6. Speculative Decoding
To reduce inter-token latency (ITL), we explore speculative decoding.
- Mechanism: A smaller, faster "draft" model speculatively generates a short token sequence (e.g., 5 tokens).
- Verification: The larger target model verifies those tokens in one parallel forward pass. If correct, we effectively generate multiple tokens per large-model step; if not, we discard and regenerate. This is effective for predictable text, improving perceived generation speed.
Few Benchmarks
Below are a couple of representative use cases and performance numbers.
Search query rewriting
- LLM: Fine-tuned llama-3.2-1B
- Input & output token length: ~10–20
- Response type: Non-streaming
| Inference runtime | Hardware | Max requests/sec | Max p99 latency |
|---|---|---|---|
| TensorRT-LLM | 4 × L4 GPUs (multi-GPU) | 1000 | 95 ms |
| TensorRT-LLM | 1 × A100 40 GB GPU | 1000 | 69 ms |
Voice bot query
- LLM: Llama-3.1-8B
- Input token length: ~1900–2000
- Output token length: ~200
- Response type: Streaming
| Inference runtime | Concurrency | p99 TTFT (ms) | p99 ITL (ms) | Token throughput (tokens/sec) | Request throughput (req/sec) | Hardware |
|---|---|---|---|---|---|---|
| TensorRT-LLM | 1 | 36.27 | 22.78 | 45.66 | 0.23 | L4 |
| TensorRT-LLM | 2 | 49.81 | 23.21 | 89.37 | 0.45 | L4 |
| TensorRT-LLM | 4 | 55.33 | 36.62 | 153.39 | 0.78 | L4 |
| TensorRT-LLM | 8 | 66.5 | 39.11 | 279.88 | 1.47 | L4 |
| TensorRT-LLM | 16 | 131.8 | 30.39 | 547.8 | 2.77 | L4 |
| TensorRT-LLM | 32 | 277.22 | 48.02 | 925.7 | 4.78 | L4 |
| TensorRT-LLM | 64 | 498.52 | 71.62 | 1,164.40 | 6.2 | L4 |
| TensorRT-LLM | 128 | 677.31 | 120.37 | 1,445.18 | 7.69 | L4 |
| TensorRT-LLM | 256 | 1,926.31 | 216.88 | 1,600.81 | 8.52 | L4 |
| TensorRT-LLM | 1 | 21.17 | 9.24 | 130.05 | 0.68 | A100 |
| TensorRT-LLM | 2 | 25.78 | 9.21 | 264.5 | 1.35 | A100 |
| TensorRT-LLM | 4 | 28.52 | 10.99 | 437.69 | 2.27 | A100 |
| TensorRT-LLM | 8 | 34.4 | 12.61 | 760.49 | 3.96 | A100 |
| TensorRT-LLM | 16 | 68.03 | 14.32 | 1,343.80 | 7.01 | A100 |
| TensorRT-LLM | 32 | 185.96 | 16.82 | 2,287.30 | 11.92 | A100 |
| TensorRT-LLM | 64 | 136.87 | 21.17 | 3,625.22 | 18.89 | A100 |
| TensorRT-LLM | 128 | 463.78 | 34.15 | 4,456.51 | 23.24 | A100 |
| TensorRT-LLM | 256 | 890.12 | 59.18 | 5,188.24 | 27.05 | A100 |
Conclusion
High-performance LLM inference is fundamentally a systems engineering problem: memory efficiency, kernel execution, batching strategy, and parallelism determine real-world latency and throughput. Techniques such as paged KV caching, aggressive quantization, kernel fusion, and inflight batching improve GPU utilization while reducing latency and memory pressure.

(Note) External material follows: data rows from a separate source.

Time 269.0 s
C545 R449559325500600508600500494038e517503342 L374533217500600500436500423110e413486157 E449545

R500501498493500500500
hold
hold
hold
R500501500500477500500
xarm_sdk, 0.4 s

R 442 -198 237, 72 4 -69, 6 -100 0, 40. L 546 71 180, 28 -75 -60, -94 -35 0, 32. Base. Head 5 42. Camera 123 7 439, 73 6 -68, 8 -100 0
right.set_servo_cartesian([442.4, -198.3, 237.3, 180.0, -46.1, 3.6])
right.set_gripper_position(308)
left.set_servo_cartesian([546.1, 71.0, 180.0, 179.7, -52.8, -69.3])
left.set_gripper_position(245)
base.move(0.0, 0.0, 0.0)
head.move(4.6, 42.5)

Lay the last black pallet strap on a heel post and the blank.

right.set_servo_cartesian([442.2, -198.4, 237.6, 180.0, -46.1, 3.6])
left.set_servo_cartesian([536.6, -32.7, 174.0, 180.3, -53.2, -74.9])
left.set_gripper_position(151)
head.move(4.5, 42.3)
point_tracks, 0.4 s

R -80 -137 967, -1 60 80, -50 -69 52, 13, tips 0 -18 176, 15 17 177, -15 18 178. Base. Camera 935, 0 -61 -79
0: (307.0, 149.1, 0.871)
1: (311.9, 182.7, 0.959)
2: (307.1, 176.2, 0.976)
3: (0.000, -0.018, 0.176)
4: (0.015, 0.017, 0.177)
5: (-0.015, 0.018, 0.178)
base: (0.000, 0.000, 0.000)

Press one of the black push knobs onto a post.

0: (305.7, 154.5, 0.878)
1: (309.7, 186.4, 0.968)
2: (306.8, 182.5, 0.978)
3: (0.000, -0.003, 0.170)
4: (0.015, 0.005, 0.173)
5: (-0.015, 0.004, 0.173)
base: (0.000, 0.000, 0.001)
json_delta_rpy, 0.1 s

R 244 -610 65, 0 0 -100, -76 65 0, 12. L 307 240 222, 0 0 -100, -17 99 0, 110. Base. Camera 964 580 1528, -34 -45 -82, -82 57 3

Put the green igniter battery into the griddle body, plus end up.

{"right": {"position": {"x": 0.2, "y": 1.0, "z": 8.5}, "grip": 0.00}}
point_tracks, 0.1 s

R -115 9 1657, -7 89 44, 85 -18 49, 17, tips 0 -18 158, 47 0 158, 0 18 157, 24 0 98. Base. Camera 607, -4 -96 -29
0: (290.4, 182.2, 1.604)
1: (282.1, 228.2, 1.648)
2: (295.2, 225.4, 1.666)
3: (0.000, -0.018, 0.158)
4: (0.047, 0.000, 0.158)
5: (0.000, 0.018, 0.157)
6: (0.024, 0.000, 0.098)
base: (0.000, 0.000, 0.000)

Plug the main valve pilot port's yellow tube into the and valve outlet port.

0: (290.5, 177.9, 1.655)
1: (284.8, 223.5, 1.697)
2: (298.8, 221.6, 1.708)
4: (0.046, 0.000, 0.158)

These optimizations enable the platform to deliver sub-second responses, sustain high concurrency, and efficiently serve both lightweight and long-context workloads. By continuously optimizing across the full inference stack, we keep LLM serving scalable, cost-efficient, and production-ready for real-time AI applications.